Comparison: Dataset vs. storage path
Mount a Dataset for long-term storage and team collaboration. Mount a storage path directly for temporary tasks or quick storage expansion.
|
Feature |
Mount a dataset |
Mount a storage path |
|
Cloud products |
OSS, NAS, CPFS |
|
|
Version management |
Supports version management and data acceleration. |
Does not support version management. |
|
Data sharing |
Supports sharing across multiple instances. |
Available only to current instance. |
|
Operational complexity |
Requires creating and configuring a dataset. |
Simple; requires only path specification. |
|
Use cases |
Long-term storage, team collaboration, high security requirements. |
Temporary tasks, rapid storage expansion. |
Comparison: Startup mounting vs. dynamic mounting
Two mounting methods are available: startup mounting and dynamic mounting.
-
Startup mounting: Configure when creating an instance or changing its configuration. Requires instance restart to apply.
-
Dynamic mounting: Mount storage using PAI SDK in a running instance. Does not require instance restart.
Limitations
-
Unique path: Each Dataset mount path must be unique.
-
Write limit: Avoid frequent write operations in OSS mount directories. Frequent writes can cause performance degradation or failed operations.
-
Git limit: Git operations are not supported in OSS mount directories. Execute Git commands in local directories or non-mounted paths.
Dynamic mounting limits
-
Read-only limit: Dynamic mounting is read-only. Suitable for fast mounting or temporary read-only access.
-
Storage type restrictions: Dynamic mounting only supports OSS and NAS.
-
Resource restrictions: Dynamic mounting does not support Lingjun resources.
Mount at startup
Configure the Dataset Mounting or Storage Path Mounting parameters on the instance configuration page. Restart the instance to apply the configuration.
Mount a dataset
-
Create a dataset
Log in to PAI console. Go to AI Asset Management > Dataset and create a custom or public dataset. For more information, see Create and manage datasets.
-
Mount the dataset
On the configuration page (appears when creating a new DSW instance), find the Mount Dataset section. For an existing instance, click Change Settings to open this page. Click Custom Dataset, select the dataset you created, and enter a Mount Path.
Notes on mounting a custom dataset
-
CPFS dataset: DSW instance VPC must match CPFS file system VPC. Mismatched VPCs cause instance creation to fail.
-
NAS dataset: Configure network and select a security group.
-
Dedicated resource group: First Dataset must be NAS type. This Dataset mounts to both your specified path and the default DSW working directory at
/home/admin/workspace.
Mount a storage path directly
This section uses OSS path mounting as an example.
-
Create an OSS bucket
Activate OSS and create a bucket.
ImportantBucket region must match PAI region. Bucket region cannot be changed after creation.
-
Mount the OSS path
On the DSW instance configuration page (opened when creating an instance or by clicking Change Settings for an existing instance), find Storage Path Mounting. Click OSS, select the OSS bucket path you created, and enter a Mount Path. Advanced Configurations is empty by default. Configure as needed. For more information, see Advanced mount configuration.
Dynamic mounting
Mount a Dataset or storage path using PAI SDK within a DSW instance without instance restart.
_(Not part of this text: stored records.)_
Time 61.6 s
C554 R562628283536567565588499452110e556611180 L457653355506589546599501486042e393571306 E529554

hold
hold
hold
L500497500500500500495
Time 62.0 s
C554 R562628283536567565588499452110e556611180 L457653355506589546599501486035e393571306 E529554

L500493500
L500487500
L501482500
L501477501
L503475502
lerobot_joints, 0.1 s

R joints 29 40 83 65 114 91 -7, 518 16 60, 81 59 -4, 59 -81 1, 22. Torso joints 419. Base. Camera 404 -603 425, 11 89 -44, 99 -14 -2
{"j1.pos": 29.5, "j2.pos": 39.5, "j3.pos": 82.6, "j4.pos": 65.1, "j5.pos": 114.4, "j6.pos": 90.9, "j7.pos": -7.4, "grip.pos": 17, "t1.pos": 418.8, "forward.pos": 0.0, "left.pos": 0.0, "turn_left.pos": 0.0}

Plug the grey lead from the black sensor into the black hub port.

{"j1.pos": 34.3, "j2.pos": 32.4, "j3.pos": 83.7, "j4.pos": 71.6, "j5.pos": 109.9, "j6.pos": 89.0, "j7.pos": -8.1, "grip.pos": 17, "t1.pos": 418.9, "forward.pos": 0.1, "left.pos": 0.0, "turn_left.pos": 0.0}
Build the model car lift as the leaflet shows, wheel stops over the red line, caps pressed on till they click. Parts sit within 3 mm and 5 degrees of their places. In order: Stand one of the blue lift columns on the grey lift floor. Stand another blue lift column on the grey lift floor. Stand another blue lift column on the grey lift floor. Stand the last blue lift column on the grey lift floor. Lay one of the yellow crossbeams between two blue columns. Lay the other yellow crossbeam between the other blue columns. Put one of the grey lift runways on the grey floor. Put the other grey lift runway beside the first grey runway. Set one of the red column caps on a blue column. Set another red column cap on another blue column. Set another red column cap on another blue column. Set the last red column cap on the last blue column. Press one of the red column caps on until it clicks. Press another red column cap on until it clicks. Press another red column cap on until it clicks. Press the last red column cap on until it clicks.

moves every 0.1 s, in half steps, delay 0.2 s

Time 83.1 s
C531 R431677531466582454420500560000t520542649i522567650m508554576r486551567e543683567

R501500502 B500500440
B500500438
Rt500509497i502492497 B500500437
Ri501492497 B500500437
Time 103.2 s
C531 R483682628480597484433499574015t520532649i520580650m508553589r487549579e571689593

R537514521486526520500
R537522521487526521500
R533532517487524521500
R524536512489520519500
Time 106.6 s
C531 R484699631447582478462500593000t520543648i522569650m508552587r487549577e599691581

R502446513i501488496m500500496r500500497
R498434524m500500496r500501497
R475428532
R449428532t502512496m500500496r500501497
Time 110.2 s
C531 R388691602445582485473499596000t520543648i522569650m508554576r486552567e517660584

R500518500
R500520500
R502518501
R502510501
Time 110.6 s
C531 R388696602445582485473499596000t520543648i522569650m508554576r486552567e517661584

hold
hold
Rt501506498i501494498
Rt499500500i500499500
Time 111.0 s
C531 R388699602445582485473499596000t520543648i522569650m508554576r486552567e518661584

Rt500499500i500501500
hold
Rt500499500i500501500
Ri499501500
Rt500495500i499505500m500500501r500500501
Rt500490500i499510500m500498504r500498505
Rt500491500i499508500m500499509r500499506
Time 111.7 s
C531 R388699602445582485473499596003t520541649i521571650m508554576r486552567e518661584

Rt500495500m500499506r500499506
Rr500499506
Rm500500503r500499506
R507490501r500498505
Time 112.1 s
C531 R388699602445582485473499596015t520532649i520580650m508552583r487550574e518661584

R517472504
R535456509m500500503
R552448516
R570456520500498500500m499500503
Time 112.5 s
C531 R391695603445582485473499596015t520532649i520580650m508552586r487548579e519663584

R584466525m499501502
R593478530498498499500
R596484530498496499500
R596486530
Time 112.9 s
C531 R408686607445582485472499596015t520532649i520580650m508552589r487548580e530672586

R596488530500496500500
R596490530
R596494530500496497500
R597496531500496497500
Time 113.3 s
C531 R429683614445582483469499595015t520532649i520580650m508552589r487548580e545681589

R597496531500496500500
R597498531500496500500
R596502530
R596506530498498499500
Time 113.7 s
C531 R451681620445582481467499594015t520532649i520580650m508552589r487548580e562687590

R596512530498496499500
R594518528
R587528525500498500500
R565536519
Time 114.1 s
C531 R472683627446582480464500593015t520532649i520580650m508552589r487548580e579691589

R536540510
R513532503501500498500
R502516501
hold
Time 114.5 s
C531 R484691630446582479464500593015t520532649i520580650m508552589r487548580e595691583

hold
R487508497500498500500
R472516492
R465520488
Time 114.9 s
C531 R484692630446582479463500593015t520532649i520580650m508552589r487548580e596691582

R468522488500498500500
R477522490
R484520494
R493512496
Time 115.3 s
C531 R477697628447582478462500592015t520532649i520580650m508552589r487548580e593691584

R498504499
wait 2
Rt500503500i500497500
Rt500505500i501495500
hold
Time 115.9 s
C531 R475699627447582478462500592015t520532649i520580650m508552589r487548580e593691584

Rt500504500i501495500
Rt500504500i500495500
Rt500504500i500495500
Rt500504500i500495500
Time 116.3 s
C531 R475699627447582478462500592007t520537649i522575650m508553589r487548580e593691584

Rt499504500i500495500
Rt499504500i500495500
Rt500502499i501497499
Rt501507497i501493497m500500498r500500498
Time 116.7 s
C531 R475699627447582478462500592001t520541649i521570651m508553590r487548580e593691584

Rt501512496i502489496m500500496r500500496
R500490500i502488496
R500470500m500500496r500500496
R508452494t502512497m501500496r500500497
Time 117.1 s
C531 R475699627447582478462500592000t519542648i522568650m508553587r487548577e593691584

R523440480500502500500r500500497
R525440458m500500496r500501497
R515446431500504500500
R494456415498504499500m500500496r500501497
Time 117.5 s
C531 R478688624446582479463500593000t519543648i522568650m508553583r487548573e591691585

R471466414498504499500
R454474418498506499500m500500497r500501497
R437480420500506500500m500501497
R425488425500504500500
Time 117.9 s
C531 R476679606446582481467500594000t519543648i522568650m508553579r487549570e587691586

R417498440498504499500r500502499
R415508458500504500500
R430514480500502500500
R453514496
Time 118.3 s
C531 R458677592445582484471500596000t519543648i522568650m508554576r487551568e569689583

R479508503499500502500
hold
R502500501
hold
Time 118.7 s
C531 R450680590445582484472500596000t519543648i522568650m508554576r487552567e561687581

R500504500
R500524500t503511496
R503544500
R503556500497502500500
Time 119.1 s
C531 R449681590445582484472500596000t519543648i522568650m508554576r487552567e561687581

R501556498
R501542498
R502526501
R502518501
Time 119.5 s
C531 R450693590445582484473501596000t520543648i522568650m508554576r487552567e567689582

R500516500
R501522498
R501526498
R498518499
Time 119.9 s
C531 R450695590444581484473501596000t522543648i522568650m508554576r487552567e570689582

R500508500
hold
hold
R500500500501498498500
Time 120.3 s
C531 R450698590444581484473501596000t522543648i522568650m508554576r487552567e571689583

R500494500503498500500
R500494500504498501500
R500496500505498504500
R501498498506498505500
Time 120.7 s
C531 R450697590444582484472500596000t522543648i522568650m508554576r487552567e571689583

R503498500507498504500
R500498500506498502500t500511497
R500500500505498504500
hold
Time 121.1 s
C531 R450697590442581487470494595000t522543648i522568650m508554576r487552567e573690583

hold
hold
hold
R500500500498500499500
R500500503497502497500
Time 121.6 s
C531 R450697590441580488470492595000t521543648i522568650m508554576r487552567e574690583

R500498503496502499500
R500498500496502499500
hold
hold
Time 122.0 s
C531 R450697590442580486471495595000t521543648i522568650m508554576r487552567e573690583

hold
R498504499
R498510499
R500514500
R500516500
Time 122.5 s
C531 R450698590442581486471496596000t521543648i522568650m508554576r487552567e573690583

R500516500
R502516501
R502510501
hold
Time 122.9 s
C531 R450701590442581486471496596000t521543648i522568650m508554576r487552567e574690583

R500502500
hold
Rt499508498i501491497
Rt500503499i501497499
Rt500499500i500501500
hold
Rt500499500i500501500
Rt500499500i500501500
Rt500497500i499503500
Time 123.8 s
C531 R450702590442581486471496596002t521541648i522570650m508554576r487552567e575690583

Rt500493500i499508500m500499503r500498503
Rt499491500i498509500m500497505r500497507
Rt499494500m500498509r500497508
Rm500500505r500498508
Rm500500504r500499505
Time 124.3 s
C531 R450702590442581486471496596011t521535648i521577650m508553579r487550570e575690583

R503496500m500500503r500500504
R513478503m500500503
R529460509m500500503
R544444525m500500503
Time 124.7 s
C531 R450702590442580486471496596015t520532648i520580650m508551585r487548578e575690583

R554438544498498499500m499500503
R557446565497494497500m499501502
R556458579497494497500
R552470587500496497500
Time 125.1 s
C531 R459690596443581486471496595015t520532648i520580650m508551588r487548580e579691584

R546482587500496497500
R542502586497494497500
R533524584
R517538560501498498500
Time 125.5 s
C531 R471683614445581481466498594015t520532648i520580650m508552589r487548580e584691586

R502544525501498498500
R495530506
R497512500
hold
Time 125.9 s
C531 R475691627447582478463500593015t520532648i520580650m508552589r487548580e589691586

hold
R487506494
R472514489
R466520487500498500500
Note: Dynamic mounting is read-only, supports only OSS and NAS, and does not support Lingjun resources.
Prerequisites
-
Install PAI Python SDK. Open DSW instance Terminal and run the following command. Requires Python 3.8 or later.
python -m pip install pai>=0.4.11 -
Configure SDK access key for PAI.
-
Method 1: Configure DSW instance with default PAI role or custom RAM role. Open instance configuration page, at the bottom click Show More to select instance RAM role. For more information, see Associate a RAM role with a DSW instance.
-
Method 2: Configure manually using command-line tool provided by PAI Python SDK. Run the following command in Terminal to configure access parameters. For an example, see Initialization.
python -m pai.toolkit.config
-
Examples
Mount storage without reconfiguring and restarting DSW instance.
-
Mount to the default path
Data is mounted to the default mount path inside the instance. Default path for official pre-built images is
/mnt/dynamic/.from pai.dsw import mount # Mount an OSS path mount_point = mount("oss://<YourBucketName>/Path/Data/Directory/") # Mount a dataset. The input parameter is the dataset ID. # mount_point = mount("d-m7rsmu350********")
-
Mount to a specified path
Dynamic mounting requires mounting data to a specific path (or subdirectory) within the container. Get dynamic mount path using SDK API.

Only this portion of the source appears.